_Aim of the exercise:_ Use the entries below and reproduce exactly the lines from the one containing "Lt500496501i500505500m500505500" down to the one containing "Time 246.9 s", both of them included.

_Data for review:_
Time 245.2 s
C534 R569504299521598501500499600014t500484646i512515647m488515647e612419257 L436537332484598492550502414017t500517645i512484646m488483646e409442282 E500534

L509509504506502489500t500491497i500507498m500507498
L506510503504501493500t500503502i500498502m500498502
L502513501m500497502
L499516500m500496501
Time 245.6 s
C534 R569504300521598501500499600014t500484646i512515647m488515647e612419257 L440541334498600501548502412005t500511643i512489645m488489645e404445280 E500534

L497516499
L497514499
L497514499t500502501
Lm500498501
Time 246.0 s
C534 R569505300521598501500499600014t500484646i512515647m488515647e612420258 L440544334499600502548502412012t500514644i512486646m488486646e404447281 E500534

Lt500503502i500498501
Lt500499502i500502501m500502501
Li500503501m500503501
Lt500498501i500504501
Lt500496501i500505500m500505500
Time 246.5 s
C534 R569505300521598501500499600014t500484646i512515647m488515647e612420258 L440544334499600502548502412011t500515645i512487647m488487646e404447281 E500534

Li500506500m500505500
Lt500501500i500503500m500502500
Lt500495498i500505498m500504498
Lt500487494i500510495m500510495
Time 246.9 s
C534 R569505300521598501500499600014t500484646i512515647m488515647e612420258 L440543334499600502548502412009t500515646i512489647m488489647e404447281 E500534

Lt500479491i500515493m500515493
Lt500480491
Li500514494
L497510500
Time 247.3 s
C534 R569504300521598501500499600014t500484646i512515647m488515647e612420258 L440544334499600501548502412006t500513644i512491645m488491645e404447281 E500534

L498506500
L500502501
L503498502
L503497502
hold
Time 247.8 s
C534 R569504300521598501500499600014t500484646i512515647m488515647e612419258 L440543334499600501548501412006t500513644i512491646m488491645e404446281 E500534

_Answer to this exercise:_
Lt500496501i500505500m500505500
Time 246.5 s
C534 R569505300521598501500499600014t500484646i512515647m488515647e612420258 L440544334499600502548502412011t500515645i512487647m488487646e404447281 E500534

Li500506500m500505500
Lt500501500i500503500m500502500
Lt500495498i500505498m500504498
Lt500487494i500510495m500510495
Time 246.9 s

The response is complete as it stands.